The Doctor’s Family – Margaret Oliphant (1863) 153 pages
Halfway through the final week of NADIM 2020 and for the first time this month it’s feeling do-able! I don’t want to tempt fate (especially as I’m changing broadband providers this week) but I’m hopeful I might actually complete a novella for every day…
After the brutality of First Love yesterday, I thought I’d take refuge in Victorian gentility. Also, I thought it would make a change from my resolutely twentieth and twenty-first century choices this month.

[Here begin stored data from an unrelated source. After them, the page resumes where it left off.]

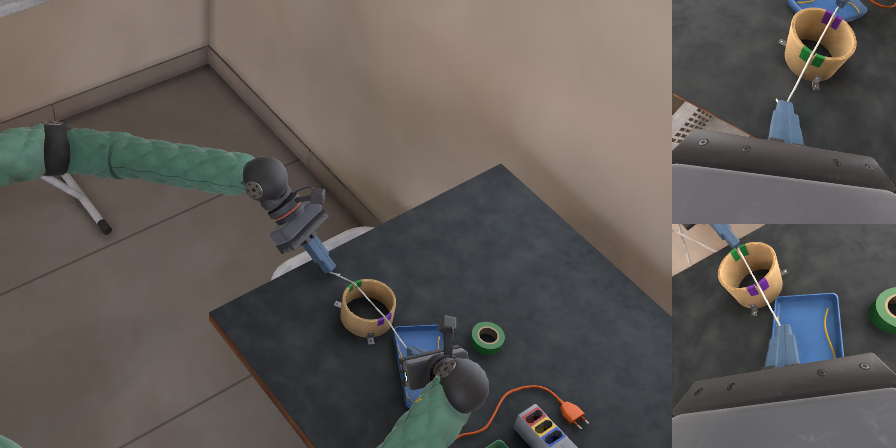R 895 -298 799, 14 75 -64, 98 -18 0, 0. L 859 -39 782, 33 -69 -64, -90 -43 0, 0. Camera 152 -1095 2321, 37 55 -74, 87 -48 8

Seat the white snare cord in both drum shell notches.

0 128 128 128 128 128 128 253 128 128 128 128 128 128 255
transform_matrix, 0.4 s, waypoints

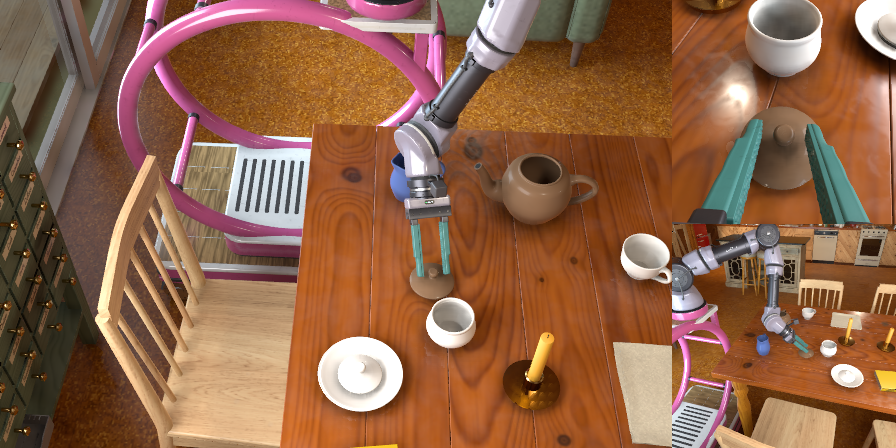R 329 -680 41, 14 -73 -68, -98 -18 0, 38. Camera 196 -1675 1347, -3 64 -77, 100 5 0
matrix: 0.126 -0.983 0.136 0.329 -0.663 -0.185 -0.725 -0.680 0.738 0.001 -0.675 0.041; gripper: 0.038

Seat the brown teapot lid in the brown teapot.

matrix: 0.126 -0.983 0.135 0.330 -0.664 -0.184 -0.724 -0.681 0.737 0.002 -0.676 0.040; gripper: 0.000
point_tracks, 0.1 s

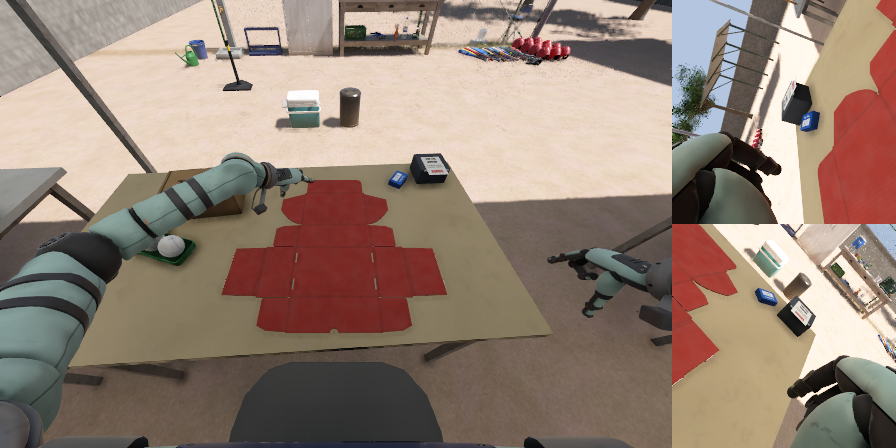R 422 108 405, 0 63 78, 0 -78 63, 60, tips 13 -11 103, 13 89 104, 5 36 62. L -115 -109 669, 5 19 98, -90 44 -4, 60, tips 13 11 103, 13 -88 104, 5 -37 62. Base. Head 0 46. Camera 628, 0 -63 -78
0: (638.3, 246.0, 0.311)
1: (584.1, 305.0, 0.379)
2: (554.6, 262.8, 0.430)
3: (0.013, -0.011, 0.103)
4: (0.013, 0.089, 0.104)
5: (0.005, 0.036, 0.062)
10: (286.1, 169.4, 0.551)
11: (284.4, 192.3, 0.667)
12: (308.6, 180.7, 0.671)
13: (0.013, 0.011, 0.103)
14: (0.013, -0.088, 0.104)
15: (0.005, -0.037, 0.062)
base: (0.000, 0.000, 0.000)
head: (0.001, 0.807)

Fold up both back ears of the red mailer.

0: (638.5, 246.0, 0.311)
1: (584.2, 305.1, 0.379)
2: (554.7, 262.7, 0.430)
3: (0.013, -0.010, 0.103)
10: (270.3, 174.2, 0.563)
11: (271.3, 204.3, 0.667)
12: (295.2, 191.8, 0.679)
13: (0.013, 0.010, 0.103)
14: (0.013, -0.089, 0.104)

The Doctor’s Family takes place in the fictional town of Carlingford, a setting Margaret Oliphant revisited in four subsequent novels as well as the short story The Rector, which was included in my Virago edition.
Dr Edward Rider has come to Carlingford after his wastrel brother Fred caused him to lose his practice elsewhere. He lives:
“in the new quarter of Carlingford; had he aimed at a reputation in society he could not have done a more foolish thing; but such was not his leading motive. The young man, being but young, aimed at practice.”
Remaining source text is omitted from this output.